Review -The Globe and Mail
sensual pleasures of the word
By MEG WALKER Saturday, March 8, 2003 - Page D5
Hawksley Burns for Isadora
By Hawksley Workman ECW, 61 pages, $24.95
By Sheri-D Wilson Arsenal Pulp, 128 pages, $15.95
When we want to read to satisfy our hunger for marvels, it is time to seek the poets who revel in the art of highly brocaded self-mythology. Two luxurious books fit here: Sheri-D Wilson's Between Lovers, and Hawksley Workman's Hawksley Burns for Isadora. Both are by poets who wrestle the word onto the page not to let it rest there, but so that it will leap into our bodies.
Hawksley Workman comes to the book side of things from an ongoing and unapologetically wild ride on the international rock-music scene. His persona starts with a pseudonym ("Hawksley" is his mother's maiden name), and many highly polished stories about the adventures of a country boy moving to Toronto. He, or a public version of him, has lived in a closet at a tap-dancing school, barks and growls when he sings lyrics like "I'm jealous of your cigarette and the pleasure that you get from it," and writes breathless entries on his Web site about chocolate.
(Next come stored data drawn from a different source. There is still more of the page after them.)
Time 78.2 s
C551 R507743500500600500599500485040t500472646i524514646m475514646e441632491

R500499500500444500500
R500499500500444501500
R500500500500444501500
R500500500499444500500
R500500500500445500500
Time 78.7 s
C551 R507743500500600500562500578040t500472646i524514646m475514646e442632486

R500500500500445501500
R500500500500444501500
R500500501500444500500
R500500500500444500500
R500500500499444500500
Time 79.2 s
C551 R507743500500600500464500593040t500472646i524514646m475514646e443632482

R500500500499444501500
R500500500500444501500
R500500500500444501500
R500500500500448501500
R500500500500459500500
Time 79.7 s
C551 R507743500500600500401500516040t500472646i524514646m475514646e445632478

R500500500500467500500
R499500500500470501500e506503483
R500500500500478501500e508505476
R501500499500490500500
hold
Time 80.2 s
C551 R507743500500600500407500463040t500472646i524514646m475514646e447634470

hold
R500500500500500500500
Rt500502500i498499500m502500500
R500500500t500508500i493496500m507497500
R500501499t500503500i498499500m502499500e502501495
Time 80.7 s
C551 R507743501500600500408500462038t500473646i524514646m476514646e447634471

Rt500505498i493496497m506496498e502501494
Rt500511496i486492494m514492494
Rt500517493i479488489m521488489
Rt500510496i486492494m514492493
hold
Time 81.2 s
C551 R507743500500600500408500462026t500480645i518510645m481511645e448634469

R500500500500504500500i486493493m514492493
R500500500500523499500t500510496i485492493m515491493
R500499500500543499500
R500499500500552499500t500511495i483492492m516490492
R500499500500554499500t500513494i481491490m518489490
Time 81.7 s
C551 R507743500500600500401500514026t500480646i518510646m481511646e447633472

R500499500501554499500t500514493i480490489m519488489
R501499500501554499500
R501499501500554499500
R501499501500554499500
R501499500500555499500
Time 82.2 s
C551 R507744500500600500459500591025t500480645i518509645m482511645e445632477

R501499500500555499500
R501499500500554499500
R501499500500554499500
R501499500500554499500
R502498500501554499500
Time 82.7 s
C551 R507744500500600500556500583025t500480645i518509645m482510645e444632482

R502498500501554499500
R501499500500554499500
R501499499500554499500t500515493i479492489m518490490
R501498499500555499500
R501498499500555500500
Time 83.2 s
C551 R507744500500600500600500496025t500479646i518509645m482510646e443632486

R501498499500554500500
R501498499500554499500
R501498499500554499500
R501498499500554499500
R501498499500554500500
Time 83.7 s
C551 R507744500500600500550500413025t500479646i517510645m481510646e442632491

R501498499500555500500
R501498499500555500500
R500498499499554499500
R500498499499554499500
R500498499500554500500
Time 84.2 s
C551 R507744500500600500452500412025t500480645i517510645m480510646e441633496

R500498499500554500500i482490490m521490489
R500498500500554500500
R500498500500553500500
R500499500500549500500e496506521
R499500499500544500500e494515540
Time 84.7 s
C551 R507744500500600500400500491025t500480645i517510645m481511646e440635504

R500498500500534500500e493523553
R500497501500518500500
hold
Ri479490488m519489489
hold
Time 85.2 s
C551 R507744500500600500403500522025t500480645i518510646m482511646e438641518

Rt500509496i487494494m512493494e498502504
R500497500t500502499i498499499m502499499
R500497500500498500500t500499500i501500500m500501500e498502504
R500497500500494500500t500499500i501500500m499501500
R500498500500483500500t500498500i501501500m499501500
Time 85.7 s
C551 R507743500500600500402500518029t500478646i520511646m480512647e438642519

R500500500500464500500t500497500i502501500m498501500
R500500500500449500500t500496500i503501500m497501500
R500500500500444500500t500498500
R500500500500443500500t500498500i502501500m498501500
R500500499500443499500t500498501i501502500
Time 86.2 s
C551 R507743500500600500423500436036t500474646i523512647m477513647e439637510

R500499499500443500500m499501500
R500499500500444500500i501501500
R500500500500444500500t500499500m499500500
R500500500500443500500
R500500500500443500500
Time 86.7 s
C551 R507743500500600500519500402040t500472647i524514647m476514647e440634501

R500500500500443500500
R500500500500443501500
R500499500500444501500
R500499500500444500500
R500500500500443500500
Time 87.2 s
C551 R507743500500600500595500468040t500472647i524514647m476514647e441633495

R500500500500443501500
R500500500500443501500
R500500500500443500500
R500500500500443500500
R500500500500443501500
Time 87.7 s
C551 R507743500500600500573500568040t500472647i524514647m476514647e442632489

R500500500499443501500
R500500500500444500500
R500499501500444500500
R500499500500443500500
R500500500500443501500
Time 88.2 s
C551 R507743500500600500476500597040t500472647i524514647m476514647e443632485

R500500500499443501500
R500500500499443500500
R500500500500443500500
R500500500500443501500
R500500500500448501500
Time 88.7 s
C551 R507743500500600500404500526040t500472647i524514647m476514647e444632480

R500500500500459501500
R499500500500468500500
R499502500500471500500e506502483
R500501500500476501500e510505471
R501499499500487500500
This sense of focused drama continues seamlessly in Hawksley Burns for Isadora. The letters/prose poems were first published in the classified sections of two Toronto newspapers. Their enigmatic flourishes stand in high contrast to the clipped shorthand of most personal ads. Taste this: "What are these rhythms that infect my hips when I meet you? Hypodermic needles carried by golden beams, filled with animal serum, to land in my thighs." Lines seem to meander, yet they willfully staple capricious images into the emotional drywall: "I dress like a sequined dolphin to fit the change. Learn the prettiest words. Creation pain. Ah, but the suffer gives us something to make pictures of." Workman stains his phrases with Byron, David Bowie, the Surrealists and his own saturated senses. And in this book form, the poems alternate with lush nudes painted by his mother, Beverly Hawksley. Every layer of meaning is sensuous here.
As the love progresses, the poems move from a burning for one individual heart to a yearning for wide, redemptive places. Isadora -- "My lover. My peace. My underwater breath" -- becomes a flexible metaphor for endlessness: "Your light is blinding. . . . Your beauty isn't your longevity. You never end because your beauty blinds the killer." The persona begins to train for thinness, for stillness. The full, luscious love distills itself to "such quiet it could lull a clumsy, ugly world to sleep in its arms." The arc of passion curves away from perception and Workman leaves us at the cusp of spirit.
Sheri-D Wilson, the "Mama of Dada," has built an exuberant reputation as a jazz-drenched, erotic, feminist/feminine writer and action poet. She performs internationally, and boasts an impressive collection of spoken-word CDs and video poems, along with two plays and now four poetry books.
Meant for reading out loud, Between Lovers is full of rhythm and drive. The poems issue from the fictional, but very graphically present, lips of a Surrealist-who-wasn't, one Leticia Knight. She is an unidentified woman in photographs of the Surrealists, now at least 100 years old: "You'll see me there/ . . . I am the unknown woman/ Who made remarkable hats." Knight claims much. She watches Apollinaire yell Surrealism into being; she hobnobs with "Coco before she became Chanel." She makes impossible huge blue hats, hounds clowns and makes love with Cocteau on a heap of pencil boxes. The obsession with sex is of course rampant, but without the dark seams Wilson sometimes rides.
As in a Surrealist painting, objects can appear anywhere at anytime in Wilson's poems. If the reader follows the emotional and acoustic pulses, the psychological links between the images will appear. In one poem, Tower Drome, Wilson traces those links and imagines a Ladislav Guderna painting as it falls with the exploding Twin Towers in New York City. As she watches reality split and layer upon itself, she brings back to mind the original use of the word "sur-real," one reality on top of another. She handles the serious subject matter deftly, balancing rage and compassion.
Because vintage Wilson has taught us that her poetry is part self-confessional, Leticia Knight fascinates and fabricates and also vanishes. The speaker who crosses race lines in the linked South Africa poems fits closely with several voices and physical selves Wilson has written before. In Face of Freedom, a wrenching, tender poem about the hard politics of Israel and Palestine, the speaker is a "Poet from Canada," and it seems ridiculous to force the narrative into a fictionalized mouth. The Knight persona works best when she is an "everywoman," and then, watch out: Paris and Alberta and even The Blue Balls of God fight for her eyes.
Hawksley Burns for Isadora and Between Lovers adamantly promote pleasure and sensuality, and it is a delight to be seduced by such skillful weavers of spectacle. Magic and wit infect the mind after these books are put down, and as we open to laughter, we also open to the jolts of insight that shoot through their pages. Meg Walker is a writer and painter living in Winnipeg.